Катон. – Это, конечно, имеет некоторое значение, Лелий, но далеко не в этом дело. Так, Фемистокл, говорят, в жарком споре с неким серифинянином, когда тот сказал, что Фемистокл достиг блестящего положения благодаря славе своего отечества, а не своей, ответил ему: «Ни я, клянусь Геркулесом, будь я серифинянином, ни ты, будь ты афинянином, не прославились бы никогда». Это же можно сказать и о старости: с одной стороны, при величайшей бедности, старость даже для мудрого быть легкой не может; с другой стороны, для человека, лишенного мудрости, она даже при величайшем богатстве не может не быть тяжкой. (9) Поистине самое подобающее старости оружие, Сципион и Лелий, – это науки и упражнение в доблестях, которые – после того, как их чтили во всяком возрасте, – приносят изумительные плоды после долгой и хорошо заполненной жизни, и не только потому, что они никогда не покидают человека даже в самом конце его жизненного пути (хотя это – самое главное), но также и потому, что сознание честно прожитой жизни и воспоминание о многих своих добрых поступках очень приятны.

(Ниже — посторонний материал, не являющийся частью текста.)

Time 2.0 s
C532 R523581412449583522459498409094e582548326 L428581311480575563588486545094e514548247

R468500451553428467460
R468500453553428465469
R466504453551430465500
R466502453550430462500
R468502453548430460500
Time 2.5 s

(IV, 10) Что касается меня, то Квинта Максима (того, который вернул нам Тарент) я в молодости уже старика любил как своего ровесника; этому мужу была свойственна строгость, соединенная с мягкостью, и старость не изменила его нрава. Впрочем, когда я проникся уважением к нему, он еще не был очень стар, но все-таки уже достиг преклонного возраста; ведь он впервые был консулом через год после моего рождения, и вместе с ним – уже консулом в четвертый раз – я, совсем молодой солдат, отправился под Капую, а через пять лет – под Тарент; затем, через четыре года, я был избран в квесторы и исполнял эту магистратуру в год консулата Тудитана и Цетега – тогда, когда он, уже очень старый, поддерживал Цинциев закон о подарках и вознаграждениях. Военные действия он вел, как человек молодой, – хотя уже был в преклонном возрасте, – и своей выдержкой противодействовал юношеской горячности Ганнибала. О нем превосходно написал наш друг Энний:
Нам один человек промедлением спас государство.

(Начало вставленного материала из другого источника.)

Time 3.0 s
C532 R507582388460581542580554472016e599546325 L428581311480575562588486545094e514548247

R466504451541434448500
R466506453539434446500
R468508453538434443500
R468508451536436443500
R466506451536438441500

Он людскую молву отметал ради блага отчизны.
День ото дня всё ярче теперь да блестит его слава!
(11) А Тарент? Какой бдительностью, какими мудрыми решениями возвратил он его нам! Когда Салинатор, отдавший город и засевший в крепости, в моем присутствии с похвальбой сказал: «Ведь благодаря мне ты, Квинт Фабий, возвратил нам Тарент», – он ответил, смеясь: «Конечно; не потеряй ты его, я никогда не возвратил бы его нам». Но и облеченный в тогу, он был не менее выдающимся деятелем, чем ранее был полководцем. Ведь это он, будучи консулом вторично, когда его коллега Спурий Карвилий бездействовал, оказал, насколько мог, сопротивление плебейскому трибуну Гаю Фламинию, желавшему, вопреки воле сената, подушно разделить земли в Пиценской и Галльской областях. Хотя он был авгуром, он осмелился сказать, что наилучшие авспиции – те, при которых совершается то, что совершается ради благополучия государства, а то, что предлагается в ущерб интересам государства, предлагается вопреки авспициям. (12) Много превосходных качеств знал я в этом муже, но самое изумительное то, как он перенес смерть сына, прославленного мужа и консуляра; его хвалебная речь у всех на руках. Когда мы читаем ее, то какого философа не станем мы презирать? Но он был поистине велик не только при свете дня и на виду у граждан; он был еще более выдающимся человеком в частной жизни, у себя в доме. Какой дар речи, какие наставления, какое знание древности, знакомство с авгуральным правом! Обширно было и его образование для римлянина: он помнил все войны, происходившие не только внутри страны, но и за ее пределами. Я с таким интересом беседовал с ним, словно уже тогда предугадывал, что после его кончины мне – как это и произошло – учиться будет не у кого.